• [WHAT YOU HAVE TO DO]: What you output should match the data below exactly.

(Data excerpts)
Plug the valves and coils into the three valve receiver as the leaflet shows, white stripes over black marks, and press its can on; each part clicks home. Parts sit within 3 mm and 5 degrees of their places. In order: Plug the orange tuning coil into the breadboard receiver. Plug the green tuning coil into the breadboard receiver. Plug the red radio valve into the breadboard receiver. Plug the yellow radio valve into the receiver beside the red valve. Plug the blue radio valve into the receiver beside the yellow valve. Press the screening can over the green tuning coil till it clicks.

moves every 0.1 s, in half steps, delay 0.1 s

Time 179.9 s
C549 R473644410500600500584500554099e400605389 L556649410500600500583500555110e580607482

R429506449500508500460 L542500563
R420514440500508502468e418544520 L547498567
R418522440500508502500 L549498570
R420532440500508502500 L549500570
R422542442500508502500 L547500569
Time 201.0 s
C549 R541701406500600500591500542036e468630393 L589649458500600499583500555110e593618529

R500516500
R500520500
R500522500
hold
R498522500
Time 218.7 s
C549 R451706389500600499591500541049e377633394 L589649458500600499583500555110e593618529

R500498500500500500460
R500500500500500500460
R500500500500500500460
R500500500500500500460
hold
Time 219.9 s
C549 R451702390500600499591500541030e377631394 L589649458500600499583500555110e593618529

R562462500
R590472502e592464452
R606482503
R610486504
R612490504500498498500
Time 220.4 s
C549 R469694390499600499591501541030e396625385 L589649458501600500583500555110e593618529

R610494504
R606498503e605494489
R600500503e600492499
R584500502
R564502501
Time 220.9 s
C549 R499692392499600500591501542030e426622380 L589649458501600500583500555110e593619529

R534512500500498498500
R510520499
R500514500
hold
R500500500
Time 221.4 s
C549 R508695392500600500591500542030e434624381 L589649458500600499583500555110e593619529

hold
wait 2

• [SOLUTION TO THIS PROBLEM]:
Plug the valves and coils into the three valve receiver as the leaflet shows, white stripes over black marks, and press its can on; each part clicks home. Parts sit within 3 mm and 5 degrees of their places. In order: Plug the orange tuning coil into the breadboard receiver. Plug the green tuning coil into the breadboard receiver. Plug the red radio valve into the breadboard receiver. Plug the yellow radio valve into the receiver beside the red valve. Plug the blue radio valve into the receiver beside the yellow valve. Press the screening can over the green tuning coil till it clicks.

moves every 0.1 s, in half steps, delay 0.1 s

Time 179.9 s
C549 R473644410500600500584500554099e400605389 L556649410500600500583500555110e580607482

R429506449500508500460 L542500563
R420514440500508502468e418544520 L547498567
R418522440500508502500 L549498570
R420532440500508502500 L549500570
R422542442500508502500 L547500569
Time 201.0 s
C549 R541701406500600500591500542036e468630393 L589649458500600499583500555110e593618529

R500516500
R500520500
R500522500
hold
R498522500
Time 218.7 s
C549 R451706389500600499591500541049e377633394 L589649458500600499583500555110e593618529

R500498500500500500460
R500500500500500500460
R500500500500500500460
R500500500500500500460
hold
Time 219.9 s
C549 R451702390500600499591500541030e377631394 L589649458500600499583500555110e593618529

R562462500
R590472502e592464452
R606482503
R610486504
R612490504500498498500
Time 220.4 s
C549 R469694390499600499591501541030e396625385 L589649458501600500583500555110e593618529

R610494504
R606498503e605494489
R600500503e600492499
R584500502
R564502501
Time 220.9 s
C549 R499692392499600500591501542030e426622380 L589649458501600500583500555110e593619529

R534512500500498498500
R510520499
R500514500
hold
R500500500
Time 221.4 s
C549 R508695392500600500591500542030e434624381 L589649458500600499583500555110e593619529

hold
wait 2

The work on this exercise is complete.